À la mémoire… de… Jean-Baptiste Heame, notaire royal 1690-1741… et de Mélanie-Hortense Le Pean, son épouse… de Pierre Antoine Dominique… de Jean-Jacques Heame, seigneur d’Hemecourt… de Paul-Louis-François… et ainsi jusqu’au bas de la liste, jusqu’au dernier : Jean-César Heame d’Hemecourt, capitaine de cavalerie, ancien marguillier de la paroisse, décédé à Cannes… en 1889… Bienfaiteur de cette église

Priez pour cette famille entièrement éteinte.


demande encore la vieille pierre, humblement, comme pour s’excuser d’être là.

— Fameuse perte !… murmure l’auteur du Cierge Pascal entre ses dents. Mais il sourit d’un bon sourire de sympathie protectrice.
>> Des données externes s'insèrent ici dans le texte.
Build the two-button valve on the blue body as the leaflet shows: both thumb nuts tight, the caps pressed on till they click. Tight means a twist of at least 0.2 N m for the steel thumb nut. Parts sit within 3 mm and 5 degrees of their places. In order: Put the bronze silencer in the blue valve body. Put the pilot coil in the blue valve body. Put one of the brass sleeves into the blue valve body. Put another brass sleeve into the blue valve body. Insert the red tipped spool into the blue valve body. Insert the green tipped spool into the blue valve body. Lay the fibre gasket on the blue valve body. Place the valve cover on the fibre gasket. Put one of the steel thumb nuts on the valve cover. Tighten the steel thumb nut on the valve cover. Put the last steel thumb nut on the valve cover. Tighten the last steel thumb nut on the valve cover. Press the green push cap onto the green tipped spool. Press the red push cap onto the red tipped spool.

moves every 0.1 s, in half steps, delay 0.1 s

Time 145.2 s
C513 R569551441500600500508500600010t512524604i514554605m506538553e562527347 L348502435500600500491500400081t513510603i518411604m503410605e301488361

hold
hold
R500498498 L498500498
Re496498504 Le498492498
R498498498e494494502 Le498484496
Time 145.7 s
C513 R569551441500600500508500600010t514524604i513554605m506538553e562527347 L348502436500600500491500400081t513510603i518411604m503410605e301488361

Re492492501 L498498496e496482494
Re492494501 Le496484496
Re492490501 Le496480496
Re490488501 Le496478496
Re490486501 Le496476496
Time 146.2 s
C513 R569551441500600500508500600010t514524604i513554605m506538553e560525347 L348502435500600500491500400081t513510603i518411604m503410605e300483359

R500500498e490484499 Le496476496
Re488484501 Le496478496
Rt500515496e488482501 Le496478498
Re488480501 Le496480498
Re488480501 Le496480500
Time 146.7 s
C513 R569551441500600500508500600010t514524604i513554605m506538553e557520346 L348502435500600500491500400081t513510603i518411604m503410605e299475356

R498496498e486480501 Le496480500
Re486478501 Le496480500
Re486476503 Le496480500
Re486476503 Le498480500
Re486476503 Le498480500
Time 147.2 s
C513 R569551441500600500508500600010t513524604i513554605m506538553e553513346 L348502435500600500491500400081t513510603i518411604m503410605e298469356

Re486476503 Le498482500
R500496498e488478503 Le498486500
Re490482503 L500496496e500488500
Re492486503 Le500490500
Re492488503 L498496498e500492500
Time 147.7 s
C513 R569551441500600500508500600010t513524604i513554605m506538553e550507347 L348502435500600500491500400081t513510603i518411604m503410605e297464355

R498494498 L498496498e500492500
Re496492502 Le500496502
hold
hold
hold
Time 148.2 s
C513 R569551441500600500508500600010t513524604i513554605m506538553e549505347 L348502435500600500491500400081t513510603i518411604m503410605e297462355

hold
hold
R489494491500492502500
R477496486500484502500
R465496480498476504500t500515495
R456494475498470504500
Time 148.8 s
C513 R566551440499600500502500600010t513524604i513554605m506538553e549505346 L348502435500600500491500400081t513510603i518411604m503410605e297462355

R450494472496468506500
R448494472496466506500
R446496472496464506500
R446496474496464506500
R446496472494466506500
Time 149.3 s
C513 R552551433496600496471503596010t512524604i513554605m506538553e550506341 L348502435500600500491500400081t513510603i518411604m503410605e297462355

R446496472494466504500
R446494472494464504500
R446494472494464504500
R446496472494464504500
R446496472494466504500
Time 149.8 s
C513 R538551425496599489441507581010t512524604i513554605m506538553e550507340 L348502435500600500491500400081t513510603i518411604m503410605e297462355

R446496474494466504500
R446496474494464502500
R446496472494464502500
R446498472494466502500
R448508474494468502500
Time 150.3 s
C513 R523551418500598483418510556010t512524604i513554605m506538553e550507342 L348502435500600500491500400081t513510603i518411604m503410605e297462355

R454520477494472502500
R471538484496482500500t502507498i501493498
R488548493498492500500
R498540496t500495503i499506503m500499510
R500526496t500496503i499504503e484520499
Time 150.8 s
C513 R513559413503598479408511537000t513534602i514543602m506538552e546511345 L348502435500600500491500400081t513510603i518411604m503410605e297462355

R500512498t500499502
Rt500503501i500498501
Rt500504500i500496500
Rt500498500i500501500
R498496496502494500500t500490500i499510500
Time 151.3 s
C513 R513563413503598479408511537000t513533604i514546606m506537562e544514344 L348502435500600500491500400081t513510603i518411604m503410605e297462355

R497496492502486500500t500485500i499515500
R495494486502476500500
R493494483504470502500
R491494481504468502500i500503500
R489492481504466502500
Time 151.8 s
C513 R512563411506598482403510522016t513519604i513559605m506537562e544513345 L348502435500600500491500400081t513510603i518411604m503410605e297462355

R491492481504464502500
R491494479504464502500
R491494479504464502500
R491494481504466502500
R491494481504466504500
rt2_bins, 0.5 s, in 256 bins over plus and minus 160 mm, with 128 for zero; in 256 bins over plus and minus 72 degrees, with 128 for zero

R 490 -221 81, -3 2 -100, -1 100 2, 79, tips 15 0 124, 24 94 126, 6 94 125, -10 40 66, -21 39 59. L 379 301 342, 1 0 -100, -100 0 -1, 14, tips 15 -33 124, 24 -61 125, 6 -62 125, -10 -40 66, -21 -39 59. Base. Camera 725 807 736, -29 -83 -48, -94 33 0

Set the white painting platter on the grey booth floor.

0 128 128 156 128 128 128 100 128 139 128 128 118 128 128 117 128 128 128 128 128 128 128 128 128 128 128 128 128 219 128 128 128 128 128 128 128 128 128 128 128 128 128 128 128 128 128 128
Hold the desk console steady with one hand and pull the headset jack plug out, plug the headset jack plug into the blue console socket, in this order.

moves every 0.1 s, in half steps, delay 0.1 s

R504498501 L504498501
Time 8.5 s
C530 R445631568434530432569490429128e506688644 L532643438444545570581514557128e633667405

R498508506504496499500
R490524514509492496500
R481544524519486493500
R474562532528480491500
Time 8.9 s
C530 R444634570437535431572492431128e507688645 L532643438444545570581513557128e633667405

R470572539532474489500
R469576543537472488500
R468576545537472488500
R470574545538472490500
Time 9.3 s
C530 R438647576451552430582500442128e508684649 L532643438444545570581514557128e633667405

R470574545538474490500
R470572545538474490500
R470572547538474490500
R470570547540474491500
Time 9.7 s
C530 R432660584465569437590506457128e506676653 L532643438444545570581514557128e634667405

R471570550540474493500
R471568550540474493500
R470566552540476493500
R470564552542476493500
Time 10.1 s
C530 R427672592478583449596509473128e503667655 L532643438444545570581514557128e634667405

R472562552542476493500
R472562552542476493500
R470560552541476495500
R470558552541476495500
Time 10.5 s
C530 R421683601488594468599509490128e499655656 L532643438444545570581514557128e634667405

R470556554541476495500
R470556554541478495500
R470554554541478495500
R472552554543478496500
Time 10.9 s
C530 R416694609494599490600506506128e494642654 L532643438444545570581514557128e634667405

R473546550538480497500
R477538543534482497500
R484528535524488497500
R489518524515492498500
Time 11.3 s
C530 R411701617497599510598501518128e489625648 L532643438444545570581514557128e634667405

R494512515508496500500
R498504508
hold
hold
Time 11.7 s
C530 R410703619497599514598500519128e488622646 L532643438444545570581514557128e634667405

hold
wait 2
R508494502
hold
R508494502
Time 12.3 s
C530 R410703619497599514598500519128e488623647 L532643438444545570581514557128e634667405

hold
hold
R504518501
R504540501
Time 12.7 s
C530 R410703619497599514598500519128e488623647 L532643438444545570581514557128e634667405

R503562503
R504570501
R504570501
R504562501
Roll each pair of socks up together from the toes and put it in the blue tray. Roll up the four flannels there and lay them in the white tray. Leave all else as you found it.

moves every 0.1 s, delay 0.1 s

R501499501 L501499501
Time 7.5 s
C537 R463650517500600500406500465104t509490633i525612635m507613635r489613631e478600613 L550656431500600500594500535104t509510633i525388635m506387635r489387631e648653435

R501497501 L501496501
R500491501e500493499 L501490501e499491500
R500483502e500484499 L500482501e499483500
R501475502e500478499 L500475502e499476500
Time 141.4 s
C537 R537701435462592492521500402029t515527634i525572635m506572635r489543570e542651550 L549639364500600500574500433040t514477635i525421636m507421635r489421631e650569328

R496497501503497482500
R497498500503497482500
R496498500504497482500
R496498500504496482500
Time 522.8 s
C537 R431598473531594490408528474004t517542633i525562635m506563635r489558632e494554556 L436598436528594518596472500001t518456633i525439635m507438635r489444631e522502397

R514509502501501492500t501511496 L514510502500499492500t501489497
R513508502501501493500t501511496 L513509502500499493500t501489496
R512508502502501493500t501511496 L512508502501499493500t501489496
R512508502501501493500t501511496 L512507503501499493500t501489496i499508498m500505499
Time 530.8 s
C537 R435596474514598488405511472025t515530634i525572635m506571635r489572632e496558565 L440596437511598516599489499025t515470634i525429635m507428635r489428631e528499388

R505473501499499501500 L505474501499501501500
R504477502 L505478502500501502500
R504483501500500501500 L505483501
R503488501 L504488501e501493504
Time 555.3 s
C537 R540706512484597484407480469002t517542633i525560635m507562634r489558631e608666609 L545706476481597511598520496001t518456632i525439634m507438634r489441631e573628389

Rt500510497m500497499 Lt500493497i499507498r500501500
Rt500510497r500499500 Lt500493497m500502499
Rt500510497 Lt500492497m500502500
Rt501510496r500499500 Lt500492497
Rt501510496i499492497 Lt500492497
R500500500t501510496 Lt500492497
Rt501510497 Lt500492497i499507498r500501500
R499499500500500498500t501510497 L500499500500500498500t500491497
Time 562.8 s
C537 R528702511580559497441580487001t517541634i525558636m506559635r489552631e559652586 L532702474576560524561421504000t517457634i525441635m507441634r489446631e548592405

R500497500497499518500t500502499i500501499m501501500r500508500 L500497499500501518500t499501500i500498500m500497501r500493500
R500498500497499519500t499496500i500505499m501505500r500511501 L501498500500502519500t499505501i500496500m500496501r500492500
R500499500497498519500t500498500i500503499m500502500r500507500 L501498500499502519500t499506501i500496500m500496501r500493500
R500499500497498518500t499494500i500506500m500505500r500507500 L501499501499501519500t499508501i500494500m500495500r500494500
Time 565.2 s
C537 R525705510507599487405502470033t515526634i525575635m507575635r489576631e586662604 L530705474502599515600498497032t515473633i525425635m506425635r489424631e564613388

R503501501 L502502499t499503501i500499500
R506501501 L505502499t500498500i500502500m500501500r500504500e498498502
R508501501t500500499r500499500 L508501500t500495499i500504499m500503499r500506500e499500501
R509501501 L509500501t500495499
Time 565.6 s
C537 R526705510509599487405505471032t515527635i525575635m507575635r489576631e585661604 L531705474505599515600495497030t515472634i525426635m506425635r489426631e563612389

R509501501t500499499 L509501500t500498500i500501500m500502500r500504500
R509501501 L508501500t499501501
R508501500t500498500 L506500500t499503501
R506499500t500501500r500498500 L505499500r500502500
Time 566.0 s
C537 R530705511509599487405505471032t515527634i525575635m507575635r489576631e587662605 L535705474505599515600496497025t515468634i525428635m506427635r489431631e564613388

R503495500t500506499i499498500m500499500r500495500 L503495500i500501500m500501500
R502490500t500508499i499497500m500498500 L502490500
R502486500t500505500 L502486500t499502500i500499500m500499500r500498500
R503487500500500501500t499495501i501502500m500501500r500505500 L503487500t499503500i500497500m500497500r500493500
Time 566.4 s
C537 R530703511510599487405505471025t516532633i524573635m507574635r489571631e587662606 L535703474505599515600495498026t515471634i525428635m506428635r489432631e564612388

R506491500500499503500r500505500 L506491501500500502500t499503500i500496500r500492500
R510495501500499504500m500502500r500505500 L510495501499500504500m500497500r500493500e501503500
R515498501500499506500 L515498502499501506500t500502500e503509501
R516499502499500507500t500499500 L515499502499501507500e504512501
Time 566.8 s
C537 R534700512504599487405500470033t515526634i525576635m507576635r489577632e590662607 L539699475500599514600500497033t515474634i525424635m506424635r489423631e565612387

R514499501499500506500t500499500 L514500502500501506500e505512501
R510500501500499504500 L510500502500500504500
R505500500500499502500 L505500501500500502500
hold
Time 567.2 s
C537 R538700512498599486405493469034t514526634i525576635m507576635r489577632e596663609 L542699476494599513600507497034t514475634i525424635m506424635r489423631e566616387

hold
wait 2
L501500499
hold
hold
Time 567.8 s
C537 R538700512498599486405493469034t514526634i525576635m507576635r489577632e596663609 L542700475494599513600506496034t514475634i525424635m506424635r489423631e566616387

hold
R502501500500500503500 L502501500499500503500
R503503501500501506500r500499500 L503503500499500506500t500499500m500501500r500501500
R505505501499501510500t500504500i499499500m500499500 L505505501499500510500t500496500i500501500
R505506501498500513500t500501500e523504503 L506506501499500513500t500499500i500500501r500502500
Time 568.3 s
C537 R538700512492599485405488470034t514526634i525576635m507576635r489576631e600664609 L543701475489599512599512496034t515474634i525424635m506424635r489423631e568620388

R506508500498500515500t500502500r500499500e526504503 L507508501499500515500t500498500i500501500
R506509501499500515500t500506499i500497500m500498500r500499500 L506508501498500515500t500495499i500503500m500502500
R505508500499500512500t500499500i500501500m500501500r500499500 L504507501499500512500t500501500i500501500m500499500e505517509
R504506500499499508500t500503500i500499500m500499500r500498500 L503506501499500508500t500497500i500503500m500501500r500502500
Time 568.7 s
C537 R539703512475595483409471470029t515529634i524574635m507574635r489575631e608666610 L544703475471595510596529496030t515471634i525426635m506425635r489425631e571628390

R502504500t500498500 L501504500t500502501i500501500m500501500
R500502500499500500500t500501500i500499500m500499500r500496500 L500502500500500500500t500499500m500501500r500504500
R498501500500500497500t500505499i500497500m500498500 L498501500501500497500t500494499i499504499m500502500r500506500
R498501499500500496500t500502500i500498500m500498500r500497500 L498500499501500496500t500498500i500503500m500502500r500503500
Le copieux morceau de marbre, consciencieusement gravé, rehaussé d’or fin, aussi cossu que n’importe quelle autre pièce de mobilier bourgeois ! Rien de plus triste qu’une tombe de pierre blanche, aux quatre bornes enchaînées, fouettée par la pluie, un jour d’hiver. Mais à l’abri du froid et du chaud, face au banc d’œuvre où le défunt marguillier reçut le pain bénit, cette pierre, aussi lisse et polie qu’au premier jour, cirée chaque semaine par un sacristain diligent, quelle consolante image de la mort ! La sensibilité de l’écrivain s’émeut pour ce confortable posthume. Il épelle tous ces noms, comme des noms d’amis, dont le voisinage le rassure. Avec cette dynastie des Heame, que d’autres encore, sous les dalles aux lettres effacées, çà et là, jusqu’au pied de l’autel, bonnes gens qui voulurent dormir sous un toit, durer aussi longtemps que la sûre assise ! On peut rêver dormir là, de compagnie… Jamais le célèbre romancier ne se sentit si résigné, si docile. Une fatigue exquise détend jusqu’à ses dernières fibres, fait flotter devant ses yeux l’image de la profonde église endormie, désormais sans secret, amicale, familière. Il goûte une paix sentie, un extrême bien-être, presque religieux… Il se dorlote, il s’étire ; il étouffe un bâillement, comme une prière.

Au dehors, le ciel s’obscurcit ; un dernier vitrail du transept s’éteint tout à fait. Désormais, la porte s’ouvre et se referme sur un fond de velours noir, où le monde extérieur ne se dénonce plus que par son parfum. Des ombres éparses se rapprochent, s’assemblent. Un chuchotement discret court au long des travées, de banc de chêne en banc de chêne, des petits pas impatients gagnent le seuil, l’église se vide peu à peu de son menu peuple invisible. L’heure du salut quotidien est passée depuis longtemps, la sacristie reste close, trois lampes sur douze éclairent seules l’immense vaisseau. Que se passe-t-il ? Qu’attendre encore ?… On se cherche à tâtons, on s’appelle de loin, d’une petite toux caressante, on discute entre initiés. Car, avec la dernière diligence automobile de Vaucours, les curieux et les curieuses ont disparu : Lumbres ne garde si tard que ses vieux amis. Les derniers s’éloignent cependant. Saint-Marin va rester seul.